EBOLA : Schools Collaborate to raise funds
Recently a group of schools from Sefton and Liverpool got together to help the work of the Waterloo Partnership in Sierra Leone. The efforts of All Saints – Anfield, English Martyrs, St. Robert Bellarmine, St. Monica’s, Rimrose Hope and Rice Lane have staggered us here at the Partnership and we would like to thank you all for your enthusiasm, hard work, generosity, and support for the work of the Waterloo Partnership during the Ebola epidemic.
The schools arranged a variety of individual and collaborative fundraising activities, from Fun Runs to an evening at Anfield, the home of Liverpool FC. All of the proceeds from the events will help us in our fight to help the community of Waterloo, Sierra Leone. One of the teachers at the school writes……
“If your next door neighbour was dying of Ebola you would do anything you could to help. Well our friends in Fano School are our neighbours, but just a bit further away.” It was when nine year old Melissa with the honesty of a child, casually uttered these words, that I realised that the children of our school were way ahead of the staff in understanding the impact of Ebola and how we were being called to help.
Teachers from All Saints Primary School, Anfield first visited Sierra Leone in 2010 to meet with our partner school Fano, a small school of 120 pupils in a corrugated iron shed. Life was incredibly difficult for them, but we were moved by their zest for life, and the joyfulness of the partnership soon spread back to Anfield. Over the last four years there has been a visit to Sierra Leone and a return visit by one of their teachers each year. As a result our children have learnt an incredible amount about the lives of children in West Africa: not just the sad stuff, but how they play, pray and spend time with their families. As the news began to filter through about the horror of Ebola (one of our teachers , Frank, lost his wife and young daughter to the disease and had to spend three weeks in quarantine with his other daughter and young baby who had still been breastfeeding), it was the children who led the charge to fund raise.

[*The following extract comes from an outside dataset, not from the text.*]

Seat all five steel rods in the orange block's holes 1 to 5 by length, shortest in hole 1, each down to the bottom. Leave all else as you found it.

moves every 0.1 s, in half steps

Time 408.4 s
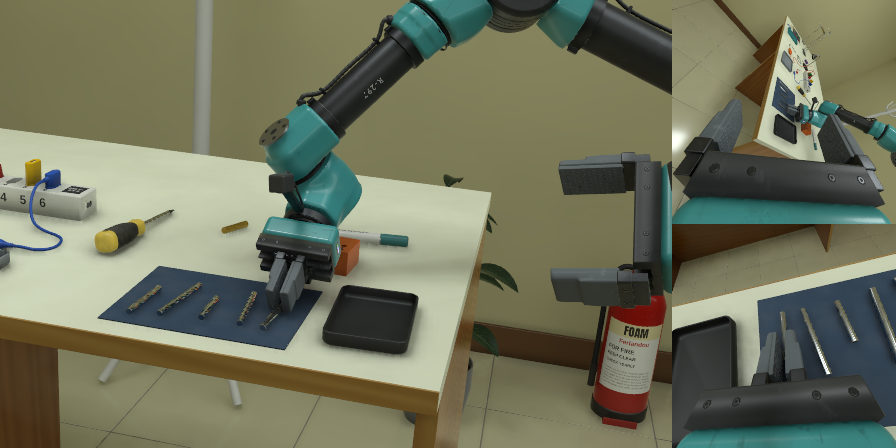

They organised themselves into little groups who bake cakes to sell, make bookmarks or jewellery, run raffles, spot the ball and even a guess the pop star as a baby competition. One girl, Emily, ten, spends her full pocket money every Saturday buying cakes at discount shops to sell in school, handing over all profits over to ‘help our friends in Sierra Leone’.
A local community charity, The Waterloo Partnership, works directly in its namesake town of Waterloo in Sierra Leone; where Fano School is situated. The charity is helping to feed the quarantined, like our teacher Frank, and is supporting some of the hundreds of Ebola orphans. Any money we raise is distributed by the Waterloo Partnership to help those in the most desperate need.
As the weeks passed and the situation worsened, the children realised they would need more help. Each year our visits to Sierra Leone had taken place with several other schools from across Liverpool and Sefton. We joined with them to make a video, which the children starred in, asking other schools in the area to help. It can be viewed on the internet here: http://vimeo.com/109508987 .
With the schools working together in a way rarely seen before, it was hoped that across the schools we could raise £10,000 by Christmas. Each school has been fundraising in school, coming together for big events that we hope will publicise difficulties Ebola is causing for our partner community.
At a time when people accuse our youth of being selfish and lazy; at a time when we seem to care less and less about each other, it has been a privilege to work with a group of children who have worked so hard to help their neighbours – even those who just happen to live 3000 miles away.